- Born: July 28, 1926 Ottawa, Ontario, Canada
- Died: November 19, 2011 (aged 85) London, Ontario, Canada
- Position: Forward
- National team: Canada
- Playing career: 1946–1948

= Pete Leichnitz =

Canadian ice hockey player

Julius Karl "Pete" Leichnitz (July 28, 1926 – November 19, 2011), sometimes referred to as J.K. Leitchnitz, was a Canadian ice hockey player. He was a member of the Ottawa RCAF Flyers who won the gold medal in ice hockey for Canada at the 1948 Winter Olympics in St. Moritz.

The 1948 Winter Olympics were to be held in St. Moritz, Switzerland. They were then officially known as the V Olympic Winter Games as they were the first Olympic games to be celebrated after World War II. In the fall of 1947, the Canadian Amateur Hockey Association invited the RCAF to form Canada's Olympic ice hockey squad.
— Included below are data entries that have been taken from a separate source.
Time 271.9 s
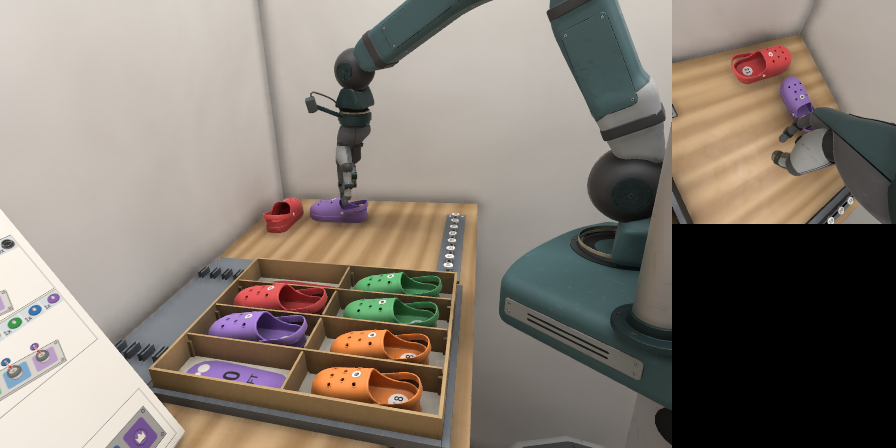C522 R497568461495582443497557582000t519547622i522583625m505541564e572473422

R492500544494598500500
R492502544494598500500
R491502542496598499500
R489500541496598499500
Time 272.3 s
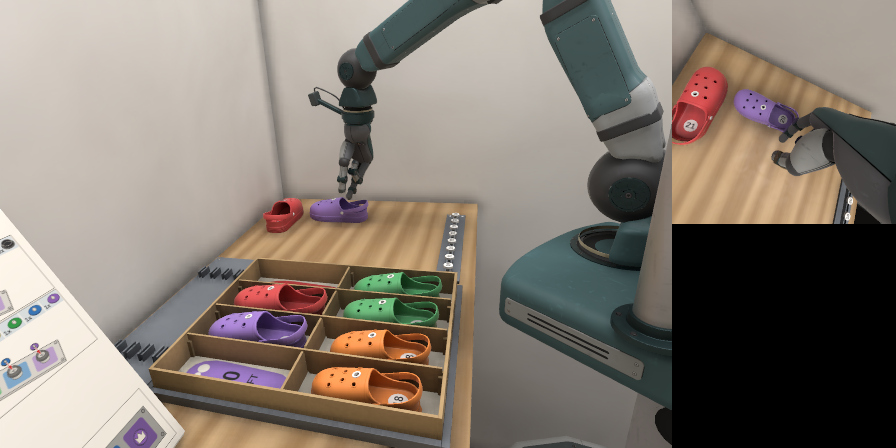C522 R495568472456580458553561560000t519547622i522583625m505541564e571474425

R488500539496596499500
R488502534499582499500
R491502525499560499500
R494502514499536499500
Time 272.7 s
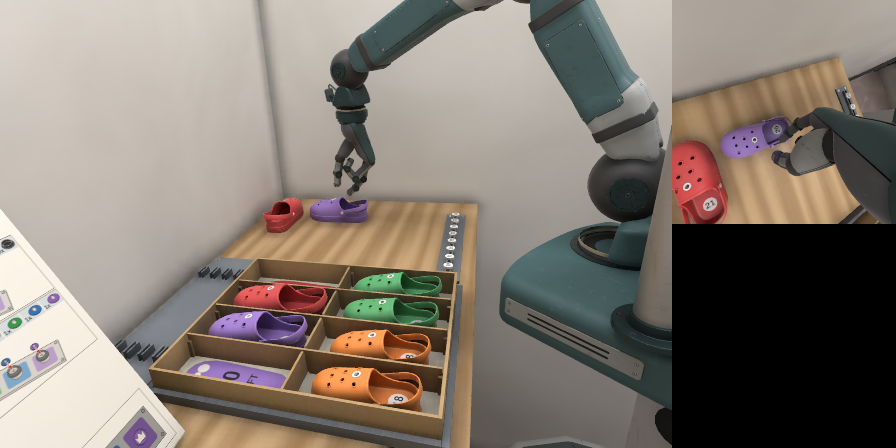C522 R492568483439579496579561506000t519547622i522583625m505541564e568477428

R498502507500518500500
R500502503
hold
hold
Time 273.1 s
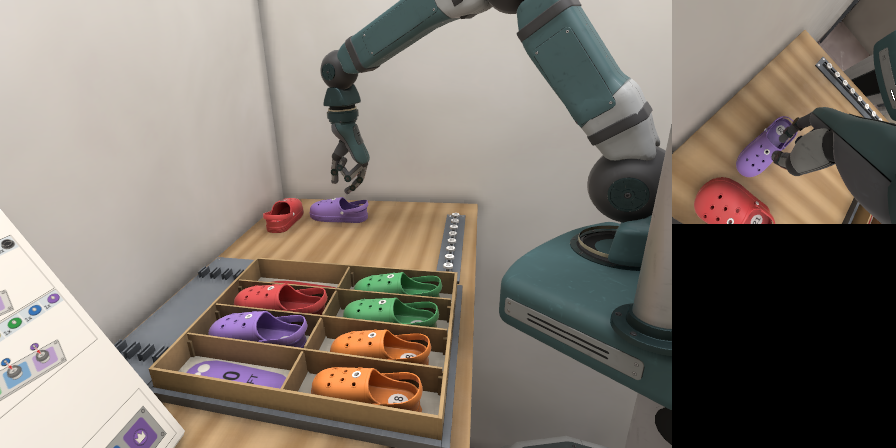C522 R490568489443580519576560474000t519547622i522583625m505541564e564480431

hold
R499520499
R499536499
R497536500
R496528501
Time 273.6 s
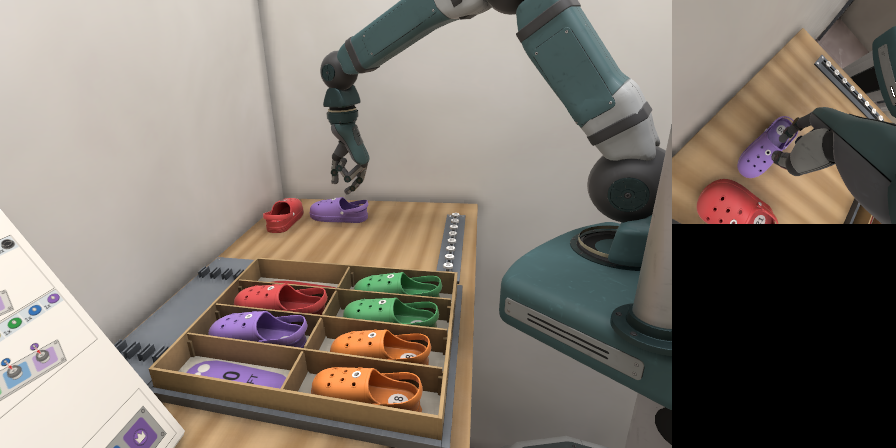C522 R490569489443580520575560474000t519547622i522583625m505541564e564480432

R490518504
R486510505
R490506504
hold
Although Leichnitz traveled to St. Moritz as a member of Canada national hockey team, due to tournament rules that allowed teams to dress only twelve players, Leichnitz was a used as a reserve and did not get into game play during the 1948 Olympics. Nonetheless, Leichnitz was a member of the team that won Canada's first gold medal in Olympic hockey since 1932, and he was given an Olympic Gold Medal.

==Honours==
In 2001 Leichnitz was honoured by the Canadian Forces when it was announced that the 1948 RCAF Flyers were selected as Canada's greatest military athletes of the 20th century.